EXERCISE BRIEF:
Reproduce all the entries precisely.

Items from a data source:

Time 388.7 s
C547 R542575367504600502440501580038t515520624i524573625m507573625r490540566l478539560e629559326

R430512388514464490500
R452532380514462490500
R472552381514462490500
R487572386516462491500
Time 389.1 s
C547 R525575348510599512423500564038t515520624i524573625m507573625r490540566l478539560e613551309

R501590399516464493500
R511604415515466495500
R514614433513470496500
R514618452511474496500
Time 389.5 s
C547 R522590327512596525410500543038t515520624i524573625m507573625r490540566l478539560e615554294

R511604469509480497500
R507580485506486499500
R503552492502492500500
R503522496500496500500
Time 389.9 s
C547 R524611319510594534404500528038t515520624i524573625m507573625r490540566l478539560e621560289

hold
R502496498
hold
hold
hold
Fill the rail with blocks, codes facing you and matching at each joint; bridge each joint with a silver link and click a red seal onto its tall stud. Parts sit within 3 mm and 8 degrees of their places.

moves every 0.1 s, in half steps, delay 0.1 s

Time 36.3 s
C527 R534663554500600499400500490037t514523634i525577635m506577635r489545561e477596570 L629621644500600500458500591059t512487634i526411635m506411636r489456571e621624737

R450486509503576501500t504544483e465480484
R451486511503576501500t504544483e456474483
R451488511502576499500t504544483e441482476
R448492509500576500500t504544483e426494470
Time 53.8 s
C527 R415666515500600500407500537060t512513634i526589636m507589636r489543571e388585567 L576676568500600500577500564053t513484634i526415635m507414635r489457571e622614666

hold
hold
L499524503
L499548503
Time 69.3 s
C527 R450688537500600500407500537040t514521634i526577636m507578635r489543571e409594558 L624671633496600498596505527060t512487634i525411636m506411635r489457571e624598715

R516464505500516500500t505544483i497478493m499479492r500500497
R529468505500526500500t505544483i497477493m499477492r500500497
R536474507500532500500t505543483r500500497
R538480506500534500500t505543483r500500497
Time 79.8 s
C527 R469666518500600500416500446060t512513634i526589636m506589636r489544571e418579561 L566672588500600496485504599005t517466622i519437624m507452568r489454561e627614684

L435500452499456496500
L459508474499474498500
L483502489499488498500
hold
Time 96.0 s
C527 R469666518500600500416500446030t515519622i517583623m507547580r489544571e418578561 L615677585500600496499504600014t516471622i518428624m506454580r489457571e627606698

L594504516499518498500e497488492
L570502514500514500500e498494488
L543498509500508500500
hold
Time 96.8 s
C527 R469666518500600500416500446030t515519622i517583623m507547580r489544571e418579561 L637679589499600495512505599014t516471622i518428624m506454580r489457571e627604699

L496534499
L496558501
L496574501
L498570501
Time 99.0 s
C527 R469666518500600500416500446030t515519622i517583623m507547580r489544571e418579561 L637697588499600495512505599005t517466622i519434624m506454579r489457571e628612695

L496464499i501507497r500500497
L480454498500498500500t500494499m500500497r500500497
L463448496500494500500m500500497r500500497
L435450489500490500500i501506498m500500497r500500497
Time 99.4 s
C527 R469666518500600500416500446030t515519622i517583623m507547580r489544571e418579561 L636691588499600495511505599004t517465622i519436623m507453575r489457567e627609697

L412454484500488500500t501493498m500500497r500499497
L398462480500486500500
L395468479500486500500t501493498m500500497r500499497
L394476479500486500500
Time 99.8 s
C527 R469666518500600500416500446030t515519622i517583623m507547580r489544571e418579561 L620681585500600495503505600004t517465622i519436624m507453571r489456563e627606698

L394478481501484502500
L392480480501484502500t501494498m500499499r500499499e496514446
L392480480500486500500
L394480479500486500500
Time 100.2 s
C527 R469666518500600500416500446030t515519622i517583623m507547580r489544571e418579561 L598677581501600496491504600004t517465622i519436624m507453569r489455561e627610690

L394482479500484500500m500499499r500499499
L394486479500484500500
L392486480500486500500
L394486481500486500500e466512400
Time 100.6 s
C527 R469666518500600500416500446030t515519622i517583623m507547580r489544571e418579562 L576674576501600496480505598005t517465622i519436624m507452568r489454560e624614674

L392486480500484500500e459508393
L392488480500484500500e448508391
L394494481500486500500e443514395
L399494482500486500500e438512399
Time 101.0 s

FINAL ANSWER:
Time 388.7 s
C547 R542575367504600502440501580038t515520624i524573625m507573625r490540566l478539560e629559326

R430512388514464490500
R452532380514462490500
R472552381514462490500
R487572386516462491500
Time 389.1 s
C547 R525575348510599512423500564038t515520624i524573625m507573625r490540566l478539560e613551309

R501590399516464493500
R511604415515466495500
R514614433513470496500
R514618452511474496500
Time 389.5 s
C547 R522590327512596525410500543038t515520624i524573625m507573625r490540566l478539560e615554294

R511604469509480497500
R507580485506486499500
R503552492502492500500
R503522496500496500500
Time 389.9 s
C547 R524611319510594534404500528038t515520624i524573625m507573625r490540566l478539560e621560289

hold
R502496498
hold
hold
hold
Fill the rail with blocks, codes facing you and matching at each joint; bridge each joint with a silver link and click a red seal onto its tall stud. Parts sit within 3 mm and 8 degrees of their places.

moves every 0.1 s, in half steps, delay 0.1 s

Time 36.3 s
C527 R534663554500600499400500490037t514523634i525577635m506577635r489545561e477596570 L629621644500600500458500591059t512487634i526411635m506411636r489456571e621624737

R450486509503576501500t504544483e465480484
R451486511503576501500t504544483e456474483
R451488511502576499500t504544483e441482476
R448492509500576500500t504544483e426494470
Time 53.8 s
C527 R415666515500600500407500537060t512513634i526589636m507589636r489543571e388585567 L576676568500600500577500564053t513484634i526415635m507414635r489457571e622614666

hold
hold
L499524503
L499548503
Time 69.3 s
C527 R450688537500600500407500537040t514521634i526577636m507578635r489543571e409594558 L624671633496600498596505527060t512487634i525411636m506411635r489457571e624598715

R516464505500516500500t505544483i497478493m499479492r500500497
R529468505500526500500t505544483i497477493m499477492r500500497
R536474507500532500500t505543483r500500497
R538480506500534500500t505543483r500500497
Time 79.8 s
C527 R469666518500600500416500446060t512513634i526589636m506589636r489544571e418579561 L566672588500600496485504599005t517466622i519437624m507452568r489454561e627614684

L435500452499456496500
L459508474499474498500
L483502489499488498500
hold
Time 96.0 s
C527 R469666518500600500416500446030t515519622i517583623m507547580r489544571e418578561 L615677585500600496499504600014t516471622i518428624m506454580r489457571e627606698

L594504516499518498500e497488492
L570502514500514500500e498494488
L543498509500508500500
hold
Time 96.8 s
C527 R469666518500600500416500446030t515519622i517583623m507547580r489544571e418579561 L637679589499600495512505599014t516471622i518428624m506454580r489457571e627604699

L496534499
L496558501
L496574501
L498570501
Time 99.0 s
C527 R469666518500600500416500446030t515519622i517583623m507547580r489544571e418579561 L637697588499600495512505599005t517466622i519434624m506454579r489457571e628612695

L496464499i501507497r500500497
L480454498500498500500t500494499m500500497r500500497
L463448496500494500500m500500497r500500497
L435450489500490500500i501506498m500500497r500500497
Time 99.4 s
C527 R469666518500600500416500446030t515519622i517583623m507547580r489544571e418579561 L636691588499600495511505599004t517465622i519436623m507453575r489457567e627609697

L412454484500488500500t501493498m500500497r500499497
L398462480500486500500
L395468479500486500500t501493498m500500497r500499497
L394476479500486500500
Time 99.8 s
C527 R469666518500600500416500446030t515519622i517583623m507547580r489544571e418579561 L620681585500600495503505600004t517465622i519436624m507453571r489456563e627606698

L394478481501484502500
L392480480501484502500t501494498m500499499r500499499e496514446
L392480480500486500500
L394480479500486500500
Time 100.2 s
C527 R469666518500600500416500446030t515519622i517583623m507547580r489544571e418579561 L598677581501600496491504600004t517465622i519436624m507453569r489455561e627610690

L394482479500484500500m500499499r500499499
L394486479500484500500
L392486480500486500500
L394486481500486500500e466512400
Time 100.6 s
C527 R469666518500600500416500446030t515519622i517583623m507547580r489544571e418579562 L576674576501600496480505598005t517465622i519436624m507452568r489454560e624614674

L392486480500484500500e459508393
L392488480500484500500e448508391
L394494481500486500500e443514395
L399494482500486500500e438512399
Time 101.0 s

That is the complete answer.